As far as I'm concerned Mining profits = Solar panels  Wink

Anyone ever actually looked into the time to break even on a solar panel purchase?

Yes, I have.  Considered getting a set put on my roof.  With government subsidies and a purchasing contract from an Ohio power company, ROI was just over 7 years.  Without the subsidies, ROI would have exceeded the average life expectancy of the panels themselves.  Of course, I wasn't considering them for their investment value, but more for their ability to limit my own family's 'detrimental reliance' on the electric grid.

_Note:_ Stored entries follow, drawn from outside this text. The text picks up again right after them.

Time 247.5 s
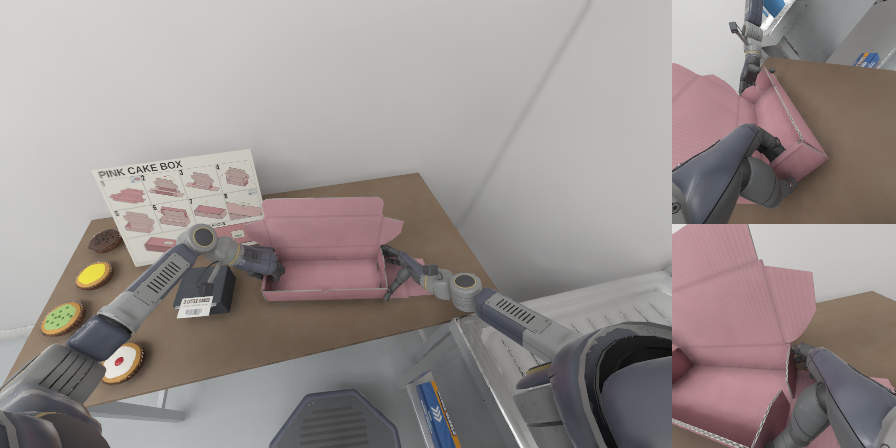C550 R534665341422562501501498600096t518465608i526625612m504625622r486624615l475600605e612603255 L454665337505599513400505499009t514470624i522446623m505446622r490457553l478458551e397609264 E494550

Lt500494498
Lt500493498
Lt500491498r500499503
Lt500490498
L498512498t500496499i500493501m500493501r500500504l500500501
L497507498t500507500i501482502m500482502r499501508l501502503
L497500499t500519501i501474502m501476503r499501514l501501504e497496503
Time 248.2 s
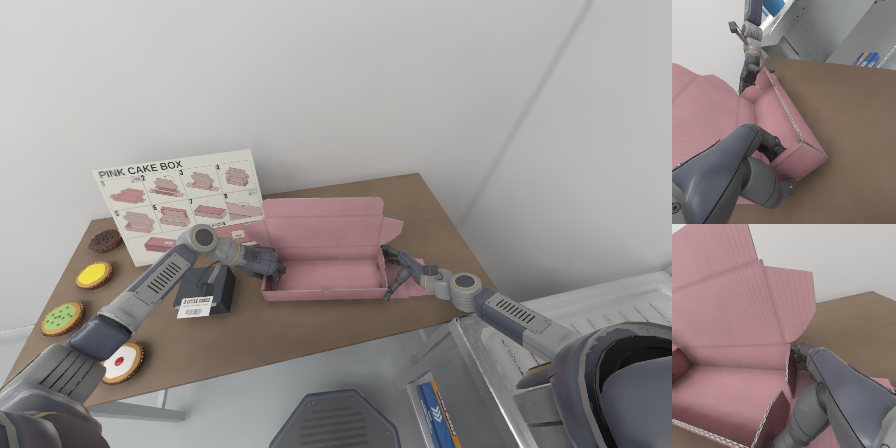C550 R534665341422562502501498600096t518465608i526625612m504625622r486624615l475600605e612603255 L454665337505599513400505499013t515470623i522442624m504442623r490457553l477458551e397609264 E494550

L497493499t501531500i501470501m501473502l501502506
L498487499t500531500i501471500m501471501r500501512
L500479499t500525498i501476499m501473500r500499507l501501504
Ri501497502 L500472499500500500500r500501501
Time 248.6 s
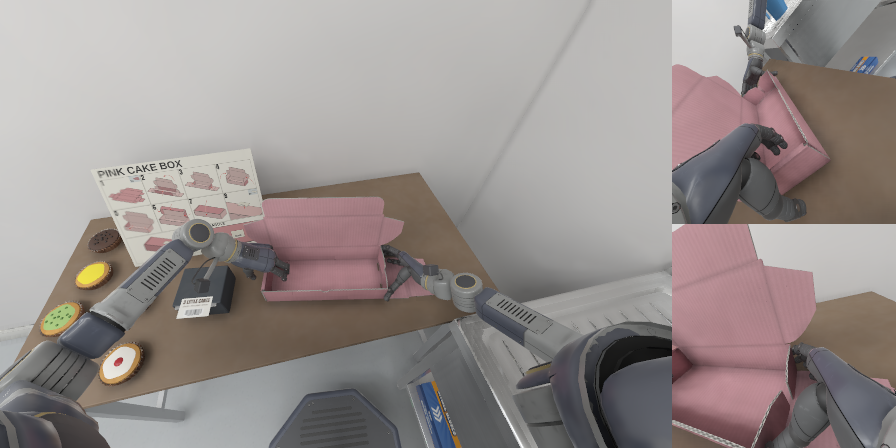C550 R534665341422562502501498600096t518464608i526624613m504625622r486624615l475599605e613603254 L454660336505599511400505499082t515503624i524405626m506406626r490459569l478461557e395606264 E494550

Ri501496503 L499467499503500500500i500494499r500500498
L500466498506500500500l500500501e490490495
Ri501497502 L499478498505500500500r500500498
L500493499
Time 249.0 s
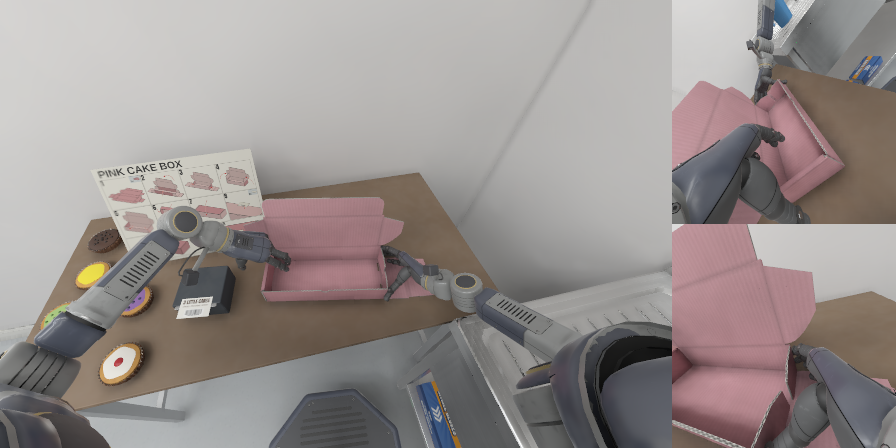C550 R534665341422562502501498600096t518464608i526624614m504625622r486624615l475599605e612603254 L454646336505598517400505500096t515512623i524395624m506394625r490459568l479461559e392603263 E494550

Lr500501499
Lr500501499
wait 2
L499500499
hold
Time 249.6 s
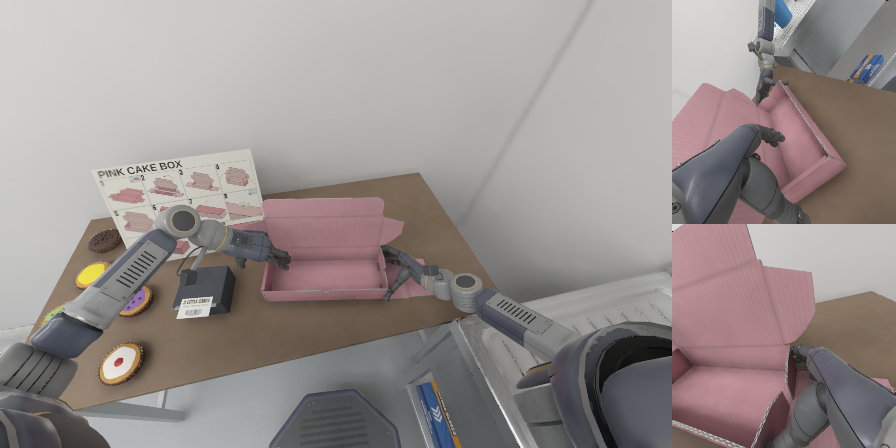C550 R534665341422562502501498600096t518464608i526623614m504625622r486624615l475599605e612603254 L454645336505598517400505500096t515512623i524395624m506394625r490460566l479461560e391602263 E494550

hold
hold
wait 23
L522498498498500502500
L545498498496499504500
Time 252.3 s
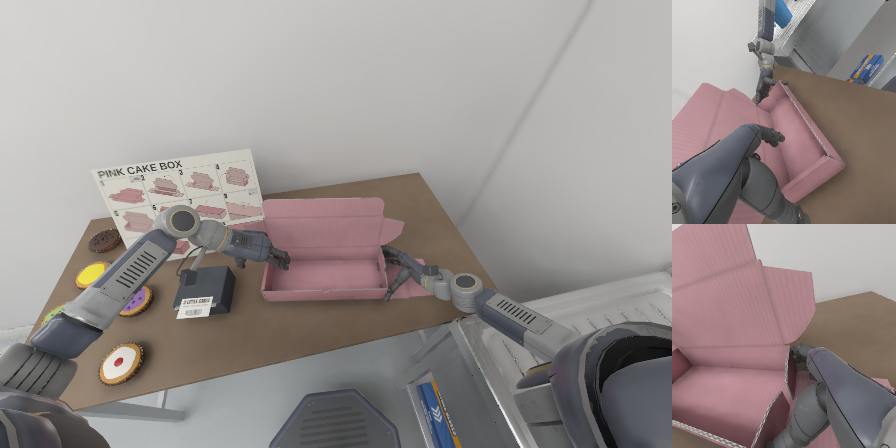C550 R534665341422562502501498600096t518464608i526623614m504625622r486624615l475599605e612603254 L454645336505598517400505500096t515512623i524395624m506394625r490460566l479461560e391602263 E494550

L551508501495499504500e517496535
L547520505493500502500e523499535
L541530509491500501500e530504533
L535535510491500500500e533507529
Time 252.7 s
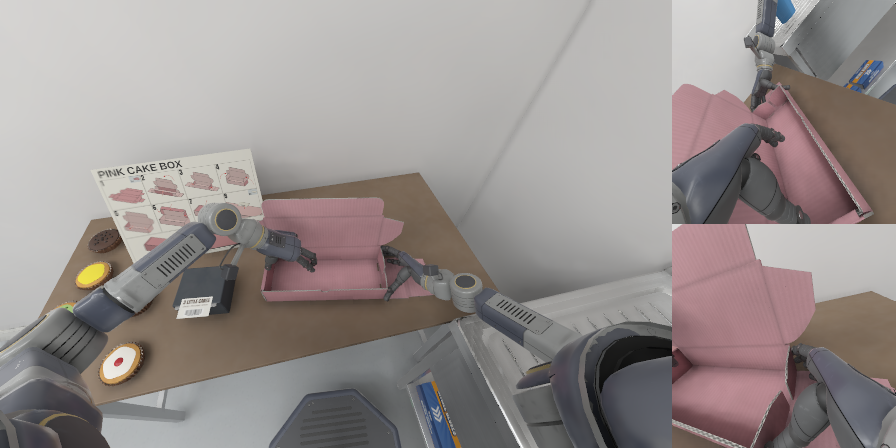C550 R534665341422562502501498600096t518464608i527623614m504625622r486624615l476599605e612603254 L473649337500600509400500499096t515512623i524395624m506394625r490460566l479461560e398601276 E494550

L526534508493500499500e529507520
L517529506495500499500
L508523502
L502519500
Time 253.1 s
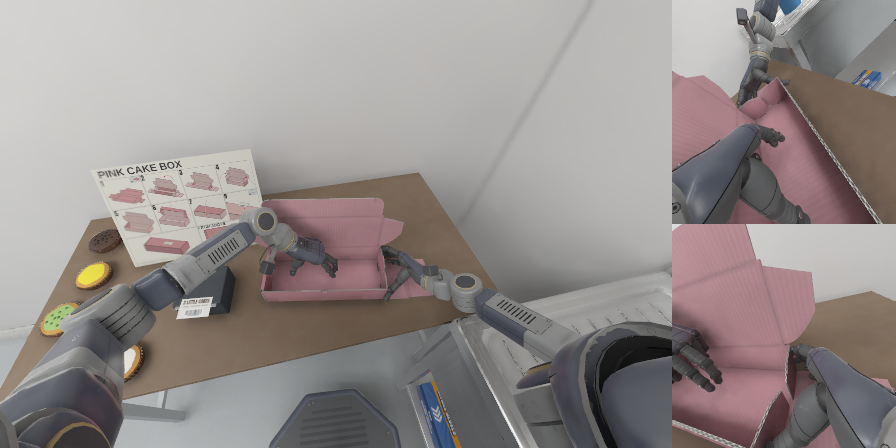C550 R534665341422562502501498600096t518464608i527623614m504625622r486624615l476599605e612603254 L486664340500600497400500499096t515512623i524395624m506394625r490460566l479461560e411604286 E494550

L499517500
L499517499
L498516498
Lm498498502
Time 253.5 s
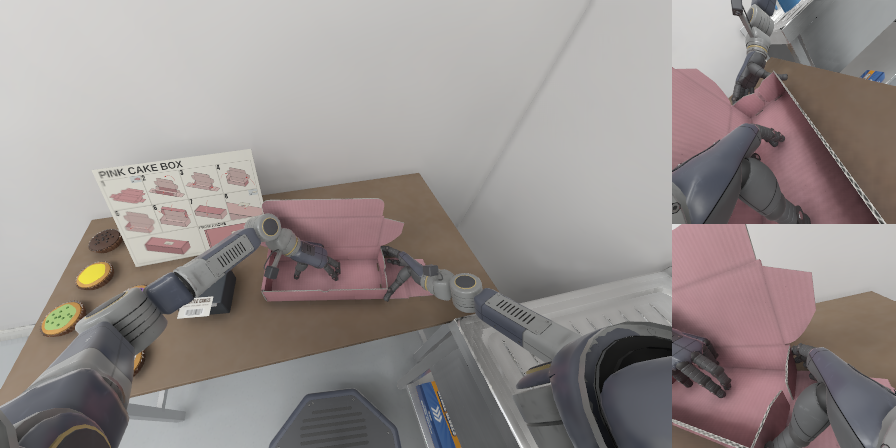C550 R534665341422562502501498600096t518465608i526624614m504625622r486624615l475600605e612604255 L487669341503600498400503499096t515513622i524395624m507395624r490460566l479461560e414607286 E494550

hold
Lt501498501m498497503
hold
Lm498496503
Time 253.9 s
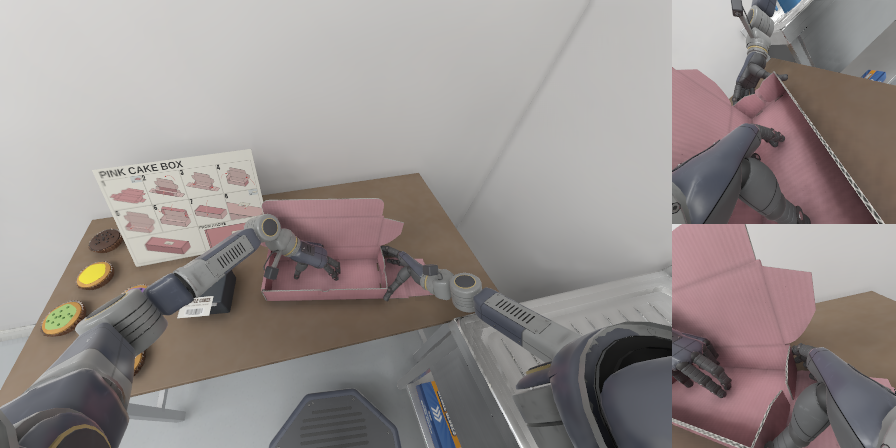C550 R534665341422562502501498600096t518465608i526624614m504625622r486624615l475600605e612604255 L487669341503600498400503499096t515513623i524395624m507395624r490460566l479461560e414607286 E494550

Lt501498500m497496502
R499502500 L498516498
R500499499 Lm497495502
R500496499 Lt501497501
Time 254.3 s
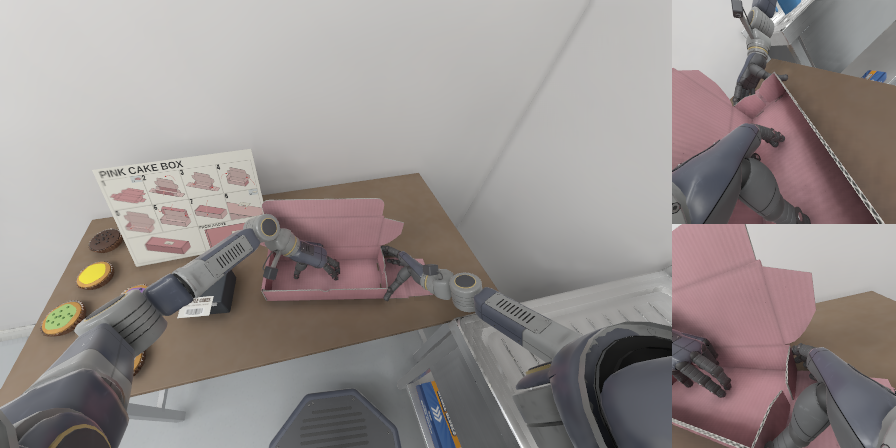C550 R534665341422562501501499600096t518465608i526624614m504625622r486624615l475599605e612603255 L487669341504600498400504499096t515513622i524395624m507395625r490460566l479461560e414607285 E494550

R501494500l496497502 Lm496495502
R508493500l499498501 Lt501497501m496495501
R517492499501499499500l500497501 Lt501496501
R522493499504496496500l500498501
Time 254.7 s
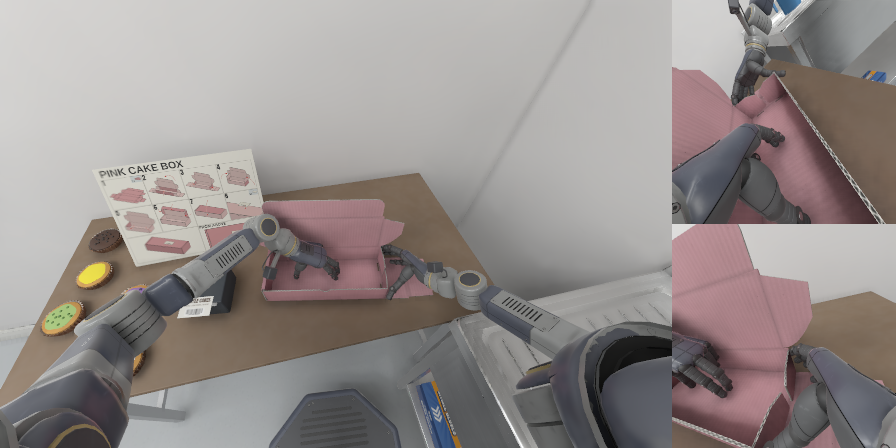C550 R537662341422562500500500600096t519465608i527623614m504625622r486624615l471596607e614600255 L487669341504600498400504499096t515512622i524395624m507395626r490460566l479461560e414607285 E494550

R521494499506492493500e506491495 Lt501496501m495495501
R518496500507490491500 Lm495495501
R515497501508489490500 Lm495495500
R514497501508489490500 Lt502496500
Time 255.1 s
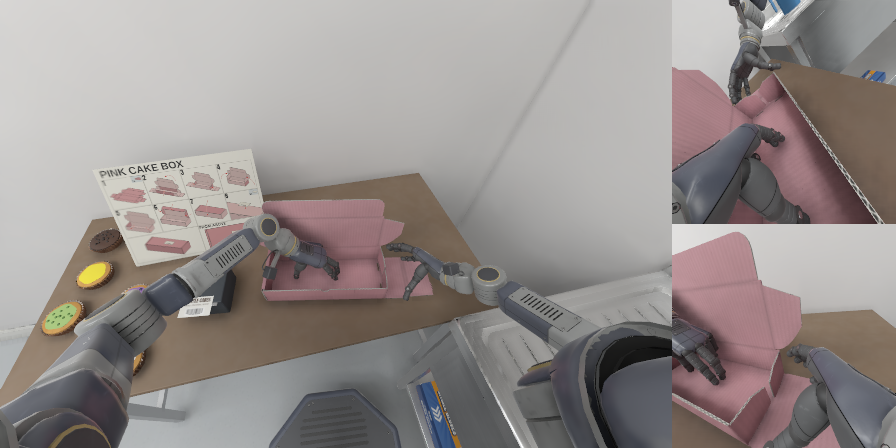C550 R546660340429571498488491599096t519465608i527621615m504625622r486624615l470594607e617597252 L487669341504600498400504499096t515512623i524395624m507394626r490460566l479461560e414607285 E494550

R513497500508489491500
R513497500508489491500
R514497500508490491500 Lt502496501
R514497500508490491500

"The powers of financial capitalism had another far-reaching aim, nothing less than to create a world system of financial control in private hands able to dominate the political system of each country and the economy of the world as a whole. This system was to be controlled in a feudalist fashion by the central banks of the world acting in concert, by secret agreements arrived at in frequent meetings and conferences. The apex of the systems was to be the Bank for International Settlements in Basel, Switzerland, a private bank owned and controlled by the world's central banks which were themselves private corporations. Each central bank...sought to dominate its government by its ability to control Treasury loans, to manipulate foreign exchanges, to influence the level of economic activity in the country, and to influence cooperative politicians by subsequent economic rewards in the business world."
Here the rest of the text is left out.